LokiTalk: Learning Fine-Grained and Generalizable Correspondences to Enhance NeRF-based Talking Head Synthesis
Tianqi Li, Ruobing Zheng, Bonan Li, Zicheng Zhang, Meng Wang, Jingdong Chen, Ming Yang
TL;DR
LokiTalk tackles visual artifacts and high training costs in NeRF-based talking head synthesis by learning fine-grained, region-level correspondences between driving signals and portrait motion, and by leveraging ID-aware knowledge transfer to share common dynamics across identities. The framework combines Region-Specific Deformation Fields (face and torso) with driving signals (Audio2Motion, eye-blink cues, and head pose) and a two-stage deformation pipeline to achieve more accurate lip sync, eye behavior, and torso continuity.
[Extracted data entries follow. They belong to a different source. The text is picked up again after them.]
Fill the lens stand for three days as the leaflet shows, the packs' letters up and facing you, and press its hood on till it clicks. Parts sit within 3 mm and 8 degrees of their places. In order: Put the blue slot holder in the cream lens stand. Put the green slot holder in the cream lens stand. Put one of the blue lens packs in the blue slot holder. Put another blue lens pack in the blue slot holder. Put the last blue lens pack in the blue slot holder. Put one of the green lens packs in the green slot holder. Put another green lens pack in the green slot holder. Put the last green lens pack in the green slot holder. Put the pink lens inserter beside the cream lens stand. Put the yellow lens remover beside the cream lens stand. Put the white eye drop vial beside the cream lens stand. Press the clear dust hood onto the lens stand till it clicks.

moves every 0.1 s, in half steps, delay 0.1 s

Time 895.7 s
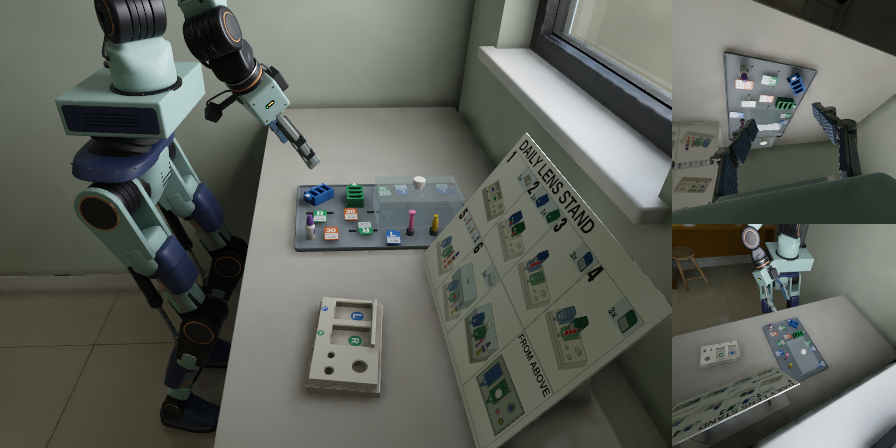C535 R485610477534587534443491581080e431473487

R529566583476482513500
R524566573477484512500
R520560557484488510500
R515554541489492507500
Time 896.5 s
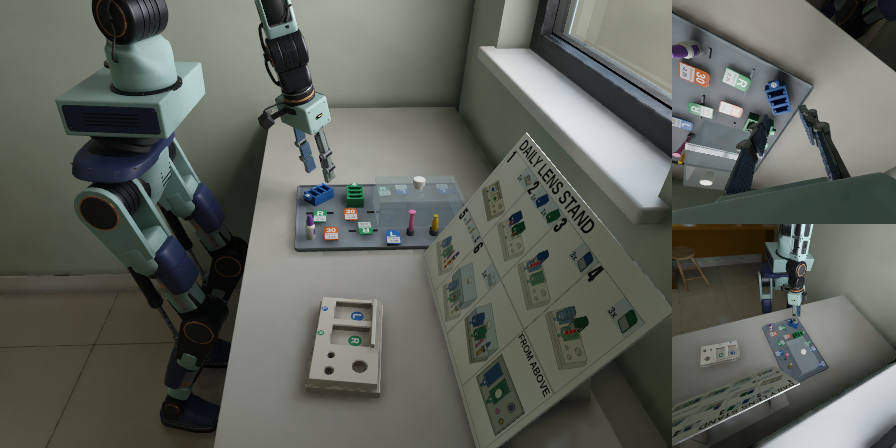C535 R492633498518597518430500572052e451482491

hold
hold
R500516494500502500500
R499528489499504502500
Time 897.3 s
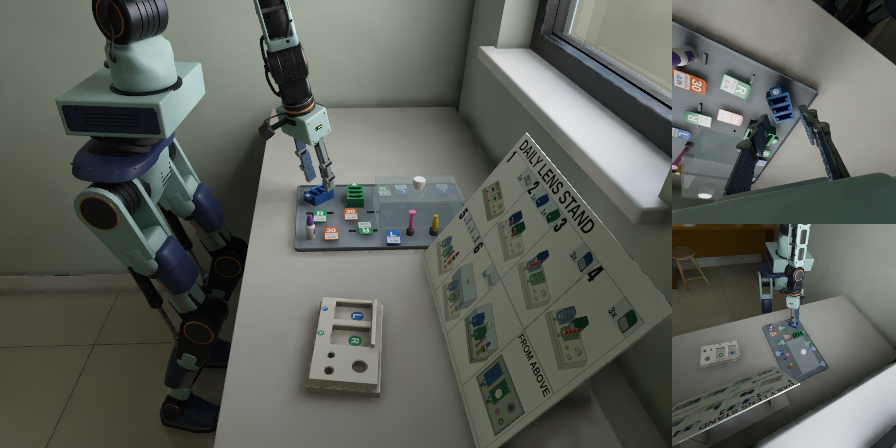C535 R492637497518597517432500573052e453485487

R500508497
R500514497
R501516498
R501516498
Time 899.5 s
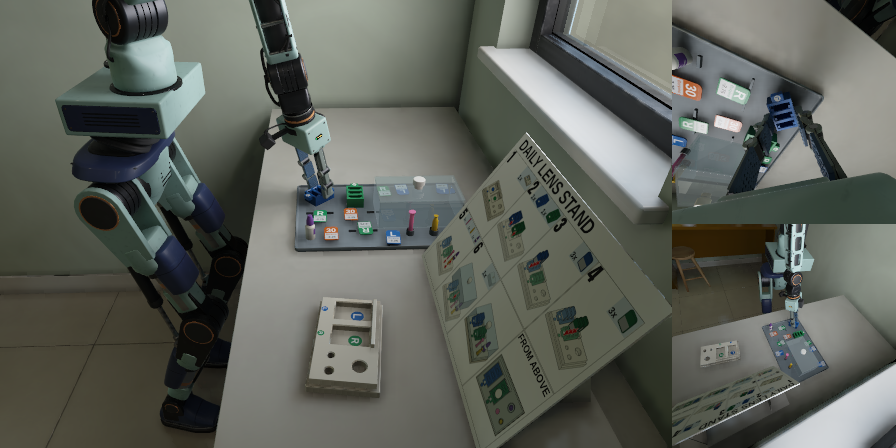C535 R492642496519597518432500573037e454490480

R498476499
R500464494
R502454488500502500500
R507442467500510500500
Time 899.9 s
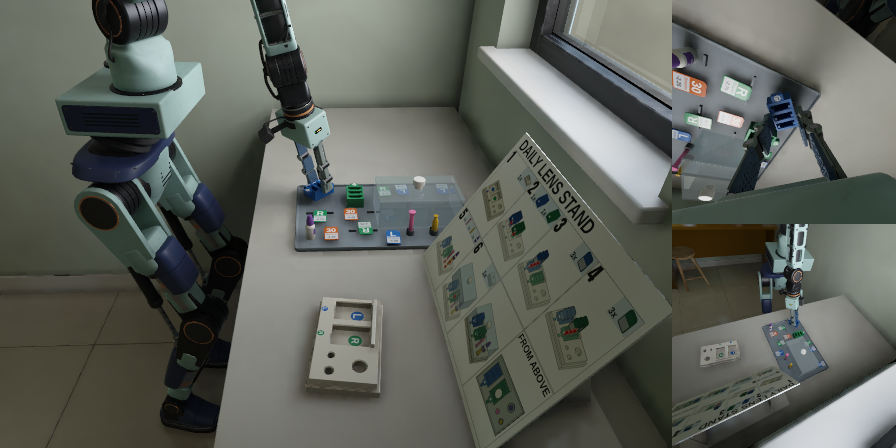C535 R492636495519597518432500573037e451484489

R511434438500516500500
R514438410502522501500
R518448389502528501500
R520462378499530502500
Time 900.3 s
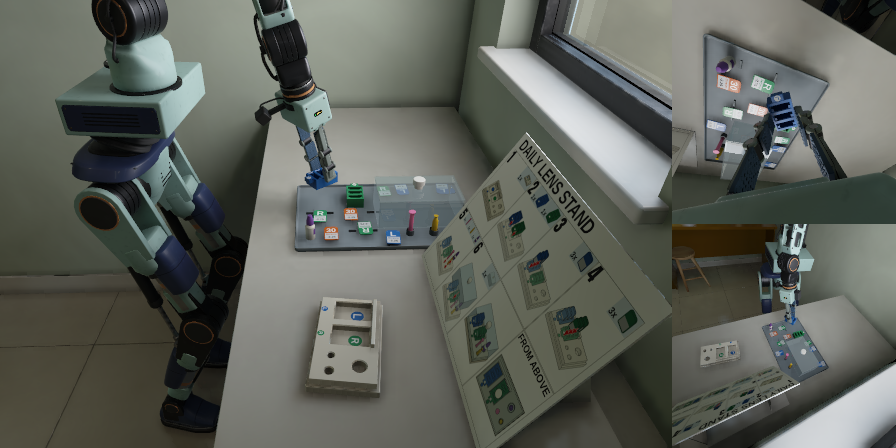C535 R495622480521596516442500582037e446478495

An ID-Aware Knowledge Transfer module pretrains on multi-identity data to capture universal static/dynamic patterns while injecting ID-specific cues during fine-tuning via ID-Encoder and hyper-networks, reducing data needs and training time. Quantitative and qualitative evaluations show LokiTalk outperforms prior NeRF-based methods in fidelity and efficiency, with ablations confirming the value of region-specific modeling and identity-aware transfer for scalable, high-quality digital avatars.
Abstract
Despite significant progress in talking head synthesis since the introduction of Neural Radiance Fields (NeRF), visual artifacts and high training costs persist as major obstacles to large-scale commercial adoption. We propose that identifying and establishing fine-grained and generalizable correspondences between driving signals and generated results can simultaneously resolve both problems. Here we present LokiTalk, a novel framework designed to enhance NeRF-based talking heads with lifelike facial dynamics and improved training efficiency. To achieve fine-grained correspondences, we introduce Region-Specific Deformation Fields, which decompose the overall portrait motion into lip movements, eye blinking, head pose, and torso movements. By hierarchically modeling the driving signals and their associated regions through two cascaded deformation fields, we significantly improve dynamic accuracy and minimize synthetic artifacts. Furthermore, we propose ID-Aware Knowledge Transfer, a plug-and-play module that learns generalizable dynamic and static correspondences from multi-identity videos, while simultaneously extracting ID-specific dynamic and static features to refine the depiction of individual characters. Comprehensive evaluations demonstrate that LokiTalk delivers superior high-fidelity results and training efficiency compared to previous methods. The code will be released upon acceptance.